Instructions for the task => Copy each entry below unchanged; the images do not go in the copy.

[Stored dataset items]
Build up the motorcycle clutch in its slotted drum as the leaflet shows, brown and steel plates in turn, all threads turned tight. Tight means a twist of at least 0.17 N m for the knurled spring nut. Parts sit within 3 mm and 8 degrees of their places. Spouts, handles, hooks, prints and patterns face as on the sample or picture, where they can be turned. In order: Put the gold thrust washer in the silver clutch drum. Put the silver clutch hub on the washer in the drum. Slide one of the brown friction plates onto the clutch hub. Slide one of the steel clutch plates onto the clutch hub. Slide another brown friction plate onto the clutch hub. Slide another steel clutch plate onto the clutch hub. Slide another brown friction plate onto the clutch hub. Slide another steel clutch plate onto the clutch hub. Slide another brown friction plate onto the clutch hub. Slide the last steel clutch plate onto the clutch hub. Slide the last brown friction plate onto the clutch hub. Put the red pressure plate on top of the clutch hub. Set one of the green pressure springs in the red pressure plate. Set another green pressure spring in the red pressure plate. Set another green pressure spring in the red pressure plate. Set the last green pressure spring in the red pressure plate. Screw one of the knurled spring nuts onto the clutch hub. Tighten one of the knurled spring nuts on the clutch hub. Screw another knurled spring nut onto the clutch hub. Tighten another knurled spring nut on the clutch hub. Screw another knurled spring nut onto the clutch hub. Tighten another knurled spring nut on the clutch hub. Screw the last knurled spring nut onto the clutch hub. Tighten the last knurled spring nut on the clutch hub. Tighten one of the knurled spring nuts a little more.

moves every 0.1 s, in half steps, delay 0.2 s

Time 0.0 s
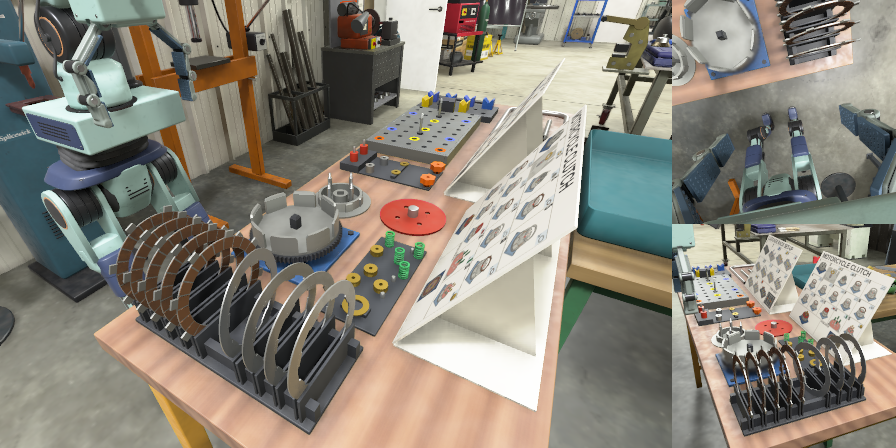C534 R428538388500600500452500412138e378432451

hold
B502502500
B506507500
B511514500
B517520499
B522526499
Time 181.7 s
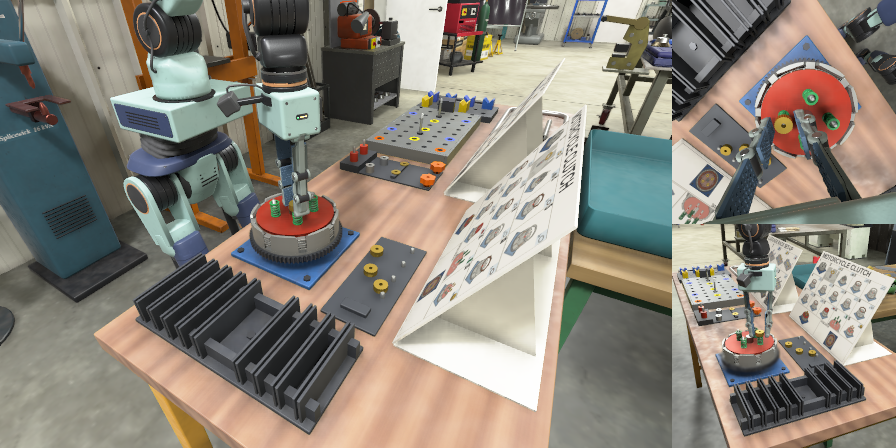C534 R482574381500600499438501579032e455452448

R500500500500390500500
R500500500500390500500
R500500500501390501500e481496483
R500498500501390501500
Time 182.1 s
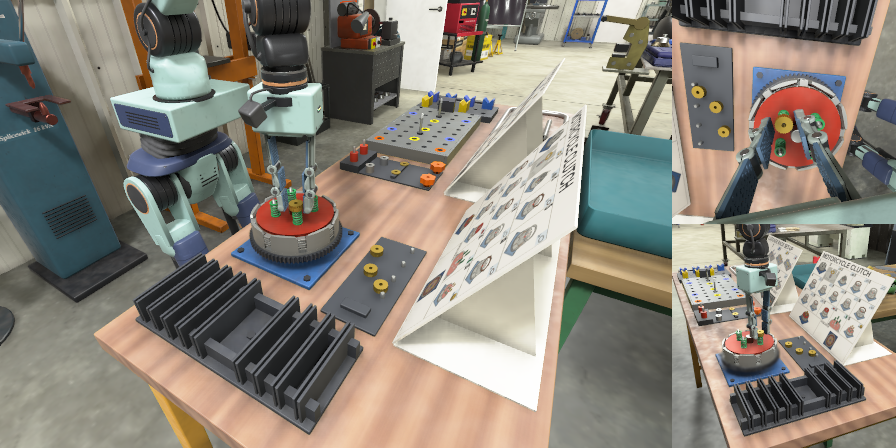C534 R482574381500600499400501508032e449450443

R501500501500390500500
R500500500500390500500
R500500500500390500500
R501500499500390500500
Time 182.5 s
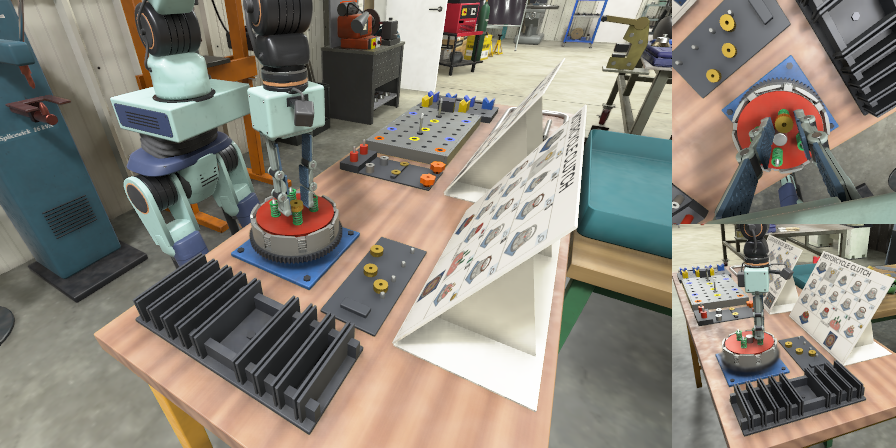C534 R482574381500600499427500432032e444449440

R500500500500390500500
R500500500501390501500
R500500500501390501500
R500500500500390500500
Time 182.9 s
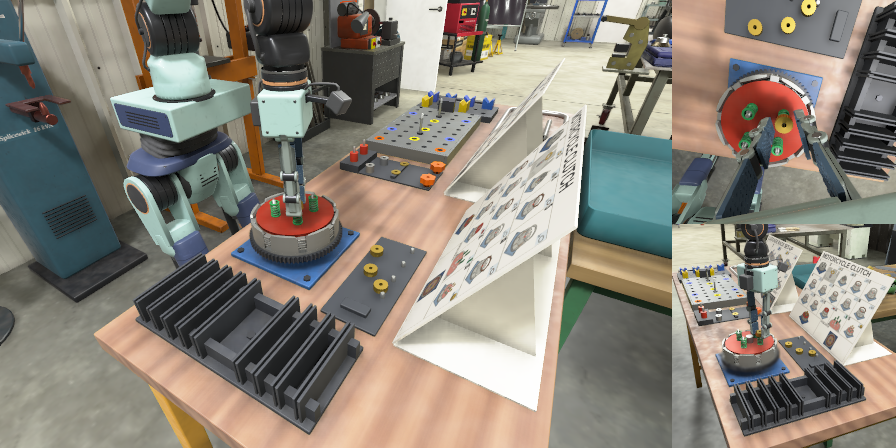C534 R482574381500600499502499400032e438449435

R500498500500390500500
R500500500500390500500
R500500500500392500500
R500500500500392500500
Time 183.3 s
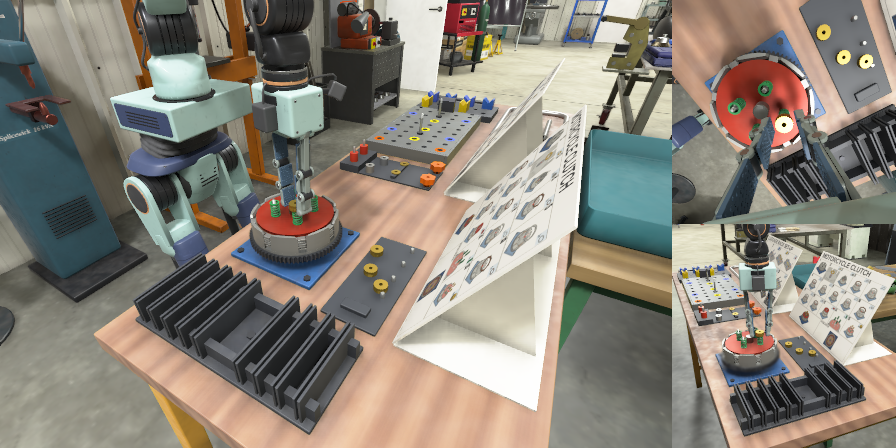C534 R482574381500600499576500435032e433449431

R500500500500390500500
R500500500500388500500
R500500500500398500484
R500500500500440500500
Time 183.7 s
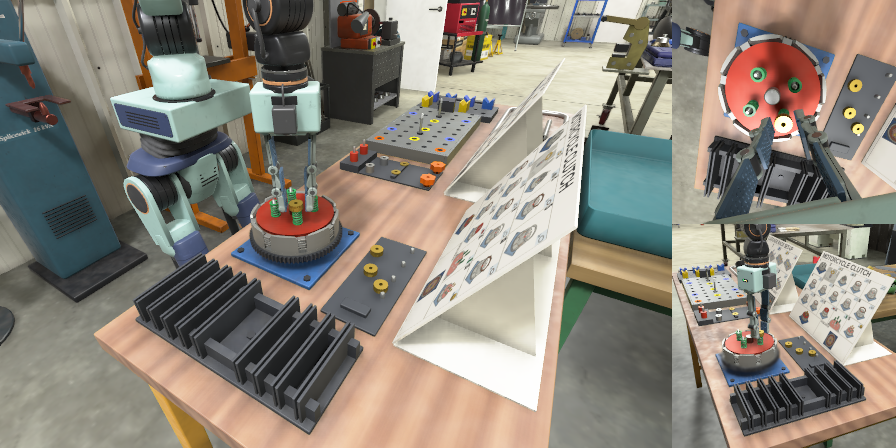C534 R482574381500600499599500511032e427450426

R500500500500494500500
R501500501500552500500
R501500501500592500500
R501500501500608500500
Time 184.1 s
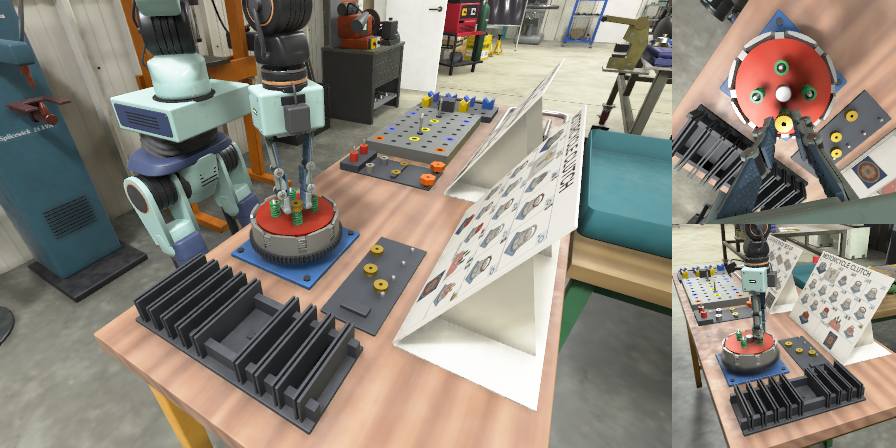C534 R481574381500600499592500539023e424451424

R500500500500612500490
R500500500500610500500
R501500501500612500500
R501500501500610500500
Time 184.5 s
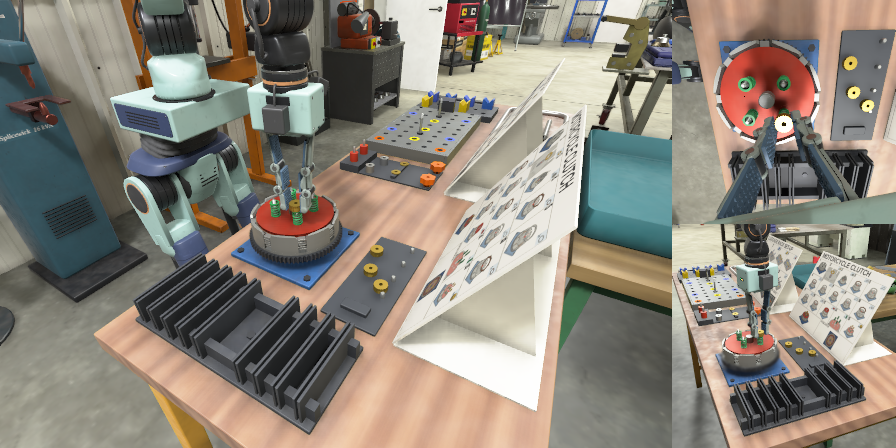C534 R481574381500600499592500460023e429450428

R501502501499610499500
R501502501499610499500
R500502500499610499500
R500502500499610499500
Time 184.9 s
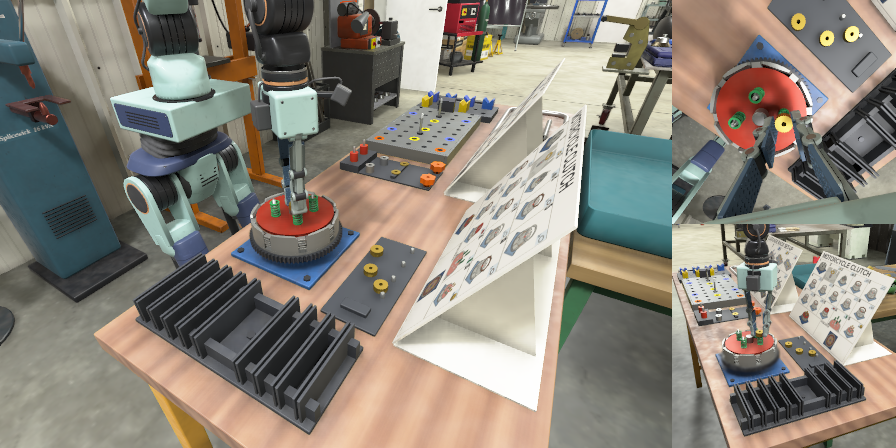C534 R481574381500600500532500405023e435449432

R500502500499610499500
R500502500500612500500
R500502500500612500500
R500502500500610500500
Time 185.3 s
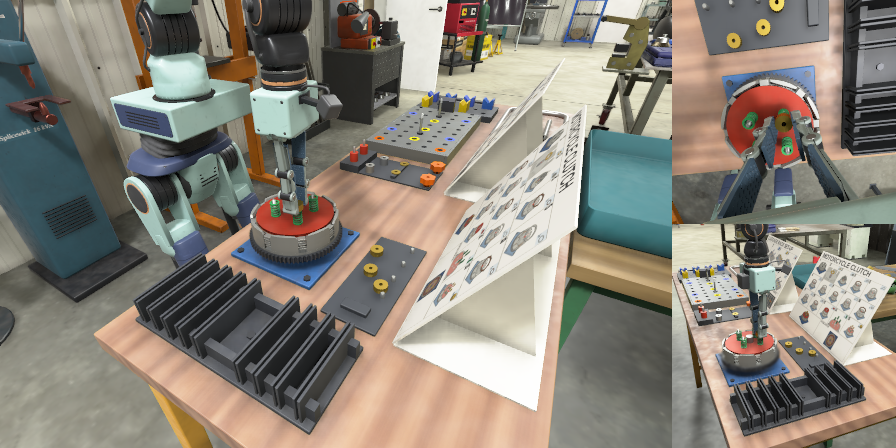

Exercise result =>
Build up the motorcycle clutch in its slotted drum as the leaflet shows, brown and steel plates in turn, all threads turned tight. Tight means a twist of at least 0.17 N m for the knurled spring nut. Parts sit within 3 mm and 8 degrees of their places. Spouts, handles, hooks, prints and patterns face as on the sample or picture, where they can be turned. In order: Put the gold thrust washer in the silver clutch drum. Put the silver clutch hub on the washer in the drum. Slide one of the brown friction plates onto the clutch hub. Slide one of the steel clutch plates onto the clutch hub. Slide another brown friction plate onto the clutch hub. Slide another steel clutch plate onto the clutch hub. Slide another brown friction plate onto the clutch hub. Slide another steel clutch plate onto the clutch hub. Slide another brown friction plate onto the clutch hub. Slide the last steel clutch plate onto the clutch hub. Slide the last brown friction plate onto the clutch hub. Put the red pressure plate on top of the clutch hub. Set one of the green pressure springs in the red pressure plate. Set another green pressure spring in the red pressure plate. Set another green pressure spring in the red pressure plate. Set the last green pressure spring in the red pressure plate. Screw one of the knurled spring nuts onto the clutch hub. Tighten one of the knurled spring nuts on the clutch hub. Screw another knurled spring nut onto the clutch hub. Tighten another knurled spring nut on the clutch hub. Screw another knurled spring nut onto the clutch hub. Tighten another knurled spring nut on the clutch hub. Screw the last knurled spring nut onto the clutch hub. Tighten the last knurled spring nut on the clutch hub. Tighten one of the knurled spring nuts a little more.

moves every 0.1 s, in half steps, delay 0.2 s

Time 0.0 s
C534 R428538388500600500452500412138e378432451

hold
B502502500
B506507500
B511514500
B517520499
B522526499
Time 181.7 s
C534 R482574381500600499438501579032e455452448

R500500500500390500500
R500500500500390500500
R500500500501390501500e481496483
R500498500501390501500
Time 182.1 s
C534 R482574381500600499400501508032e449450443

R501500501500390500500
R500500500500390500500
R500500500500390500500
R501500499500390500500
Time 182.5 s
C534 R482574381500600499427500432032e444449440

R500500500500390500500
R500500500501390501500
R500500500501390501500
R500500500500390500500
Time 182.9 s
C534 R482574381500600499502499400032e438449435

R500498500500390500500
R500500500500390500500
R500500500500392500500
R500500500500392500500
Time 183.3 s
C534 R482574381500600499576500435032e433449431

R500500500500390500500
R500500500500388500500
R500500500500398500484
R500500500500440500500
Time 183.7 s
C534 R482574381500600499599500511032e427450426

R500500500500494500500
R501500501500552500500
R501500501500592500500
R501500501500608500500
Time 184.1 s
C534 R481574381500600499592500539023e424451424

R500500500500612500490
R500500500500610500500
R501500501500612500500
R501500501500610500500
Time 184.5 s
C534 R481574381500600499592500460023e429450428

R501502501499610499500
R501502501499610499500
R500502500499610499500
R500502500499610499500
Time 184.9 s
C534 R481574381500600500532500405023e435449432

R500502500499610499500
R500502500500612500500
R500502500500612500500
R500502500500610500500
Time 185.3 s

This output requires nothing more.